От рассказа к повести: описание и повествование в прозе И.А. Бунина и А.И. Куприна

ИНДИВИДУАЛЬНЫЙ СТИЛЬ И.А. БУНИНА: ЧЕРТЫ СТИЛЯ ЭПОХИ И «СВОЙ ГОЛОС»

Прозаические и поэтические доминанты. Композиционные повторы и параллелизм. Типы деталей и их функция в произведении. Способы формирования динамичности и статичности изобразительного начала в произведении.

XX век, имеющий особую страсть не только к именованию, но еще в большей степени к переименованию, переназыванию, в характеристике творчества Бунина не обходится без того, чтобы больше выразить себя, чем открыть тайну его письма. Таковы часто споры о его «импрессионизме» или новейшие дискуссии о «феноменологическом романе», по существу, имеющие отдаленное отношение к стилю И.А. Бунина, весьма скептически относившегося к разного рода теоретизированиям, зато необычайно чуткого к слову, к звуку, к ритмам, разным складам речи. Все это заставляет нас вернуться к размышлениям писателя о сути художественной словесности, о стиле эпохи, в которую жил и творил он, к его собственному индивидуальному стилю.

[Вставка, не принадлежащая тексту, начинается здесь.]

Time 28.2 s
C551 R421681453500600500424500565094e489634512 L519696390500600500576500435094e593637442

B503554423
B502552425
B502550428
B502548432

Можно приводить множество самохарактеристик стиля Бунина, но, пожалуй, весьма красноречивы строки дневниковой записи 1923 г., определяющие бунинское мировидение и слог, стиль его:

Grau, liber Freund, sind alle Theorien Doch ewig grun das goldne Baum des Lebens.

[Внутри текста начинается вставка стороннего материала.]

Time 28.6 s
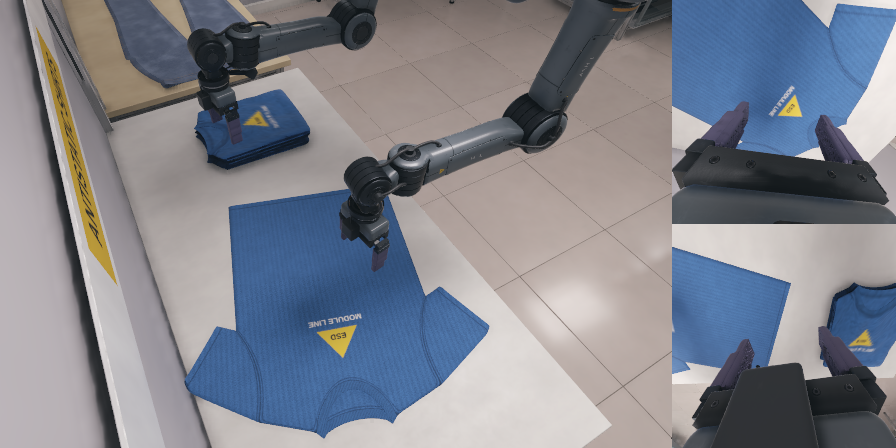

Он переводит Гёте «близко к подлиннику» и в образности, и ритмически, и даже «начертательно»:

Все умозрения, милый друг, серы,

Но вечно зелено златое Древо Жизни (выделено мной. —

им.у

Не случайно эти строки приведены в дневнике — они составляют продолжение полемики о самом важном в новейшей художественной словесности. Возражая Г. Адамовичу, весьма критично судившему о «внешней изобразительности», И.А. Бунин пишет в статье «На поучение молодым писателям»: «...что же делать и с этим внутреним миром без изобразительности, если хочешь его как-то показать, рассказать? Одними восклицаниями? Нечленораздельными звуками?»

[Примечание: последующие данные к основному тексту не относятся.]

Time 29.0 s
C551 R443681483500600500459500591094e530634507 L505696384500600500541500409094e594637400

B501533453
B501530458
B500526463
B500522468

«Серость», «бестелесиость» теорий, умозрений и Гёте, и Буниным противопоставляются «зелени», жизненности златого Древа Жизни. Не случайно цветовое, зрительное, «описательное» сопоставление дано у Бунина (ср. с другим переводом: «Суха теория, мой друг, / А древо жизни пышно зеленеет», где эго «зрительное» снято). В отстаивании «живописности» сказывается его собственная художественная и художническая в широком смысле (и живописца, и музыканта, и Поэта) натура.

Подчеркнем, что в творческой лаборатории И.А. Бунина особое место занимает будируемая в начале XX столетия идея художественного синтеза, называемого теоретиками символизма «новым синтезом», «синтезом литургическим» (Вяч. Иванов). Заметим также, что в отличие от символистов, экспериментировавших «с синтезом» (пример тому симфонии Андрея Белого, циклы сонетов самого Вяч. Иванова, книги стихов К. Бальмонта и др.), Бунин не был и не слыл экспериментатором, хотя обновление им слога русской прозы и поэзии и сегодня заслуживают особого внимания14

Его стремление к художественному синтезу, а не просто к литературному живописанию отразилось в особом подходе к [1]

портрету и иконе, в особенном включении, внедрении этих собственно живописных жанров в прозаический или поэтический текст. А.Н. Веселовский утверждал, что «история эпитета есть история стиля в сокращенном издании». Со всей определенностью можно сказать, что «портрет» у И.А. Бунина есть его «стиль в сокращенном издании». В качестве примера можно было бы привести те портретные описания, что у всякого читателя на слуху, из «Последнего свидания»: «...видеть твое платье, ...батистовое, легкое, молодое... твои голые руки, почти черные от солнца и от крови наших предков, татарские сияющие глаза — не видящие меня глаза — желтую розу в угольных волосах...» (III, 333). Такой предстает героиня в воспоминаниях Стрешнева, а вот какой видит он ее в это самое «последнее свидание»: «Вера вышла на крыльцо в дорогой и легкой, но уже ветхой старомодной шубке и в летней шляпке из черной соломы с жесткими, ржаво-атласными цветами» (III, 334). Портрет героини рождается в поэтическом «столкновении» двух, кажется, контрастирующих метонимических описаний. Не менее значительны в семантике рассказа «Легкое дыханье» портреты Оли Мещерской, в которой все — динамика, и начальницы, в которой автор подчеркивает «ровный пробор в молочных, аккуратно гофрированных волосах», «матовое лицо», какую-то «мрамор- ность» «фарфорность», духовную и душевную безжизненность. «Новый крест из дуба, крепкий, тяжелый, гладкий... В самый же крест вделан довольно большой, выпуклый, фарфоровый медальон, а в медальоне — фотографический портрет гимназистки с радостными, поразительно живыми глазами» (III, 96, 94). Понятно, что такое метонимическое живописание служит поэтизации бунинской прозы.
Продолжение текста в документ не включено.